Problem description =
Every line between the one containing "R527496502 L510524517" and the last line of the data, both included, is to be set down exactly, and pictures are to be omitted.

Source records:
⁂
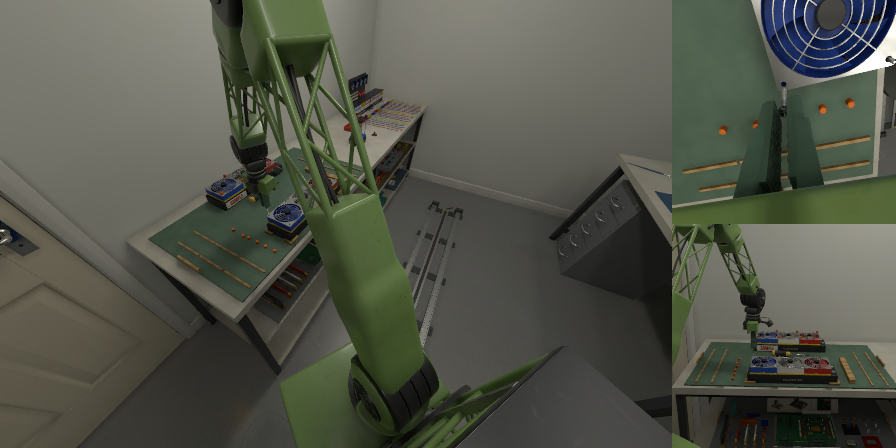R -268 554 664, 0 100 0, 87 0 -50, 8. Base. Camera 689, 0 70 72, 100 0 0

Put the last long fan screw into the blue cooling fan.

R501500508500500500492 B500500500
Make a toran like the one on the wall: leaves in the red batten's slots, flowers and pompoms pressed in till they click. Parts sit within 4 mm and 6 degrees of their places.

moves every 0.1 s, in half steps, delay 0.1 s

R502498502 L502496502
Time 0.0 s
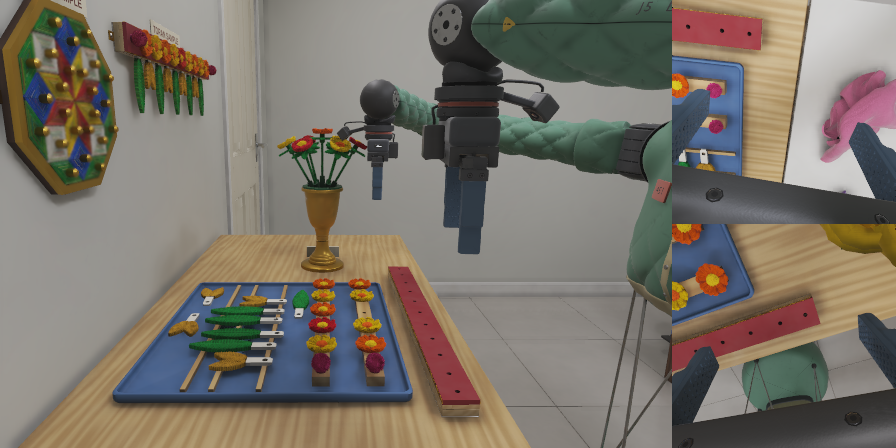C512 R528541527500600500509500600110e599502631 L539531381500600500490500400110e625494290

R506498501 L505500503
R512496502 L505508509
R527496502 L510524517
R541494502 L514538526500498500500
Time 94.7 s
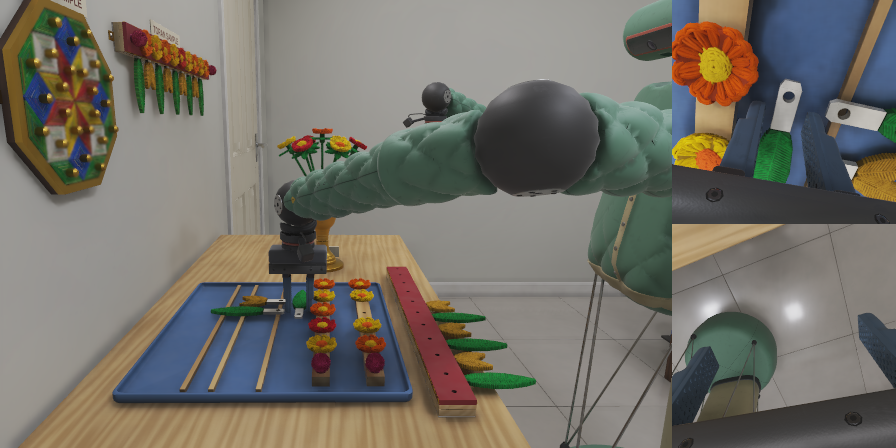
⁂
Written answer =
R527496502 L510524517
R541494502 L514538526500498500500
Time 94.7 s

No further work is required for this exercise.